Maksim "Max" Geller מקס גלר

Personal information
- Full name: Maksim "Max" Geller
- Nationality: Israel
- Born: April 20, 1971 (age 55) Minsk, Soviet Union
- Height: 5 ft 7.5 in (171.5 cm)
- Weight: 157 lb (71 kg)

Sport
- Style: Freestyle

= Max Geller (wrestler) =

Israeli wrestler

Maksim "Max" Geller (מקס גלר; born April 20, 1971) is an Israeli former Olympic wrestler.

Geller was born in Minsk, Belarusian SSR, and is Jewish. He made aliyah (immigrated from the Soviet Union to Israel) in the late 1980s.

==Wrestling career==
Geller's club is Hapoel Tel Aviv, in Tel Aviv, Israel. He won the Israeli championships in 1990 and 1991.

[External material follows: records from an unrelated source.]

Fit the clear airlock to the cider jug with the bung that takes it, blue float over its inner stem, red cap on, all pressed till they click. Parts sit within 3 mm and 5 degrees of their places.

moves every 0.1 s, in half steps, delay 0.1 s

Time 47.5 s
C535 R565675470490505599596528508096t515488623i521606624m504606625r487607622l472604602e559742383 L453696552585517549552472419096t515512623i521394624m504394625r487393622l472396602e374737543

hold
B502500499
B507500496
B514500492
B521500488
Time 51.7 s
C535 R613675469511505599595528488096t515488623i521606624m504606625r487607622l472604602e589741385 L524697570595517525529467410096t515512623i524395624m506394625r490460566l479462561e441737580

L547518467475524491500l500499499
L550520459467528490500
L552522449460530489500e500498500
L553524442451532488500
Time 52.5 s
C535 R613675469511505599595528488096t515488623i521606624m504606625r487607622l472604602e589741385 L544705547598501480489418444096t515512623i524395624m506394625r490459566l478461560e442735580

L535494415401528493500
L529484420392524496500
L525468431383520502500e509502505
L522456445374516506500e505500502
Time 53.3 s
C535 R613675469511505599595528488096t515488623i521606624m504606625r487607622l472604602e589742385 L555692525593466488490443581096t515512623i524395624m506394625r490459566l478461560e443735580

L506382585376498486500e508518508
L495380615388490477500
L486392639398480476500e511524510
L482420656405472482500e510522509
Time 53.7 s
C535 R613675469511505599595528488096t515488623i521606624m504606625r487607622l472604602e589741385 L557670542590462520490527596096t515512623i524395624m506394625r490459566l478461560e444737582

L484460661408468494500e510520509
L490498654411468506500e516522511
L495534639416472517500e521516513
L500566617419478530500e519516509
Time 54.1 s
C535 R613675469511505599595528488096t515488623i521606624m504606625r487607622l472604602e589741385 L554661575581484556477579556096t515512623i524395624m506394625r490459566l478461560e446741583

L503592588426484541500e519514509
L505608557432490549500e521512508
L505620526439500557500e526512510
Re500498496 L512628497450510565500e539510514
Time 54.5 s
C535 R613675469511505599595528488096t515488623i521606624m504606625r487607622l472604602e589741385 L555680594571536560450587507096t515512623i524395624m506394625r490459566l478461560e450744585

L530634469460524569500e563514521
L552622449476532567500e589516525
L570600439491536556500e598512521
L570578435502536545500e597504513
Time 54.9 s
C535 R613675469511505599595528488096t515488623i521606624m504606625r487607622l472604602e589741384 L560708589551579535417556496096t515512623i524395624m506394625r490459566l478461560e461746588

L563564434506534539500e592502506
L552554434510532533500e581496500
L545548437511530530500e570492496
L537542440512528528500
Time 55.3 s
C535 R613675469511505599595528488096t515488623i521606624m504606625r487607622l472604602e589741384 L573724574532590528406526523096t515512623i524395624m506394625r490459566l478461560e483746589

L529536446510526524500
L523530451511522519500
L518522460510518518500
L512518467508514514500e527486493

He won the silver medal at the 1991 European Championships, in 68.0 kg. Freestyle.

At the 1992 European Championships, in 68.0 kg. Freestyle, Geller came in 7th.

Geller competed for Israel at the 1992 Summer Olympics, in Barcelona, at the age of 21, in Wrestling—Men's Lightweight, Freestyle. He defeated Jesús Eugenio Rodríguez of Cuba, lost to Fatih Özbaş of Turkey, and then faced Endre Elekes of Romania and both wrestlers were disqualified for passivity. When he competed in the Olympics, he was 5 ft 7.5 in tall, and weighed 157 lb. He finished in 11th place.

At the 1994 World Championships, in 68.0 kg. Freestyle, Geller came in 11th. At the 1994 European Championships, in 68.0 kg. Freestyle he also came in 11th.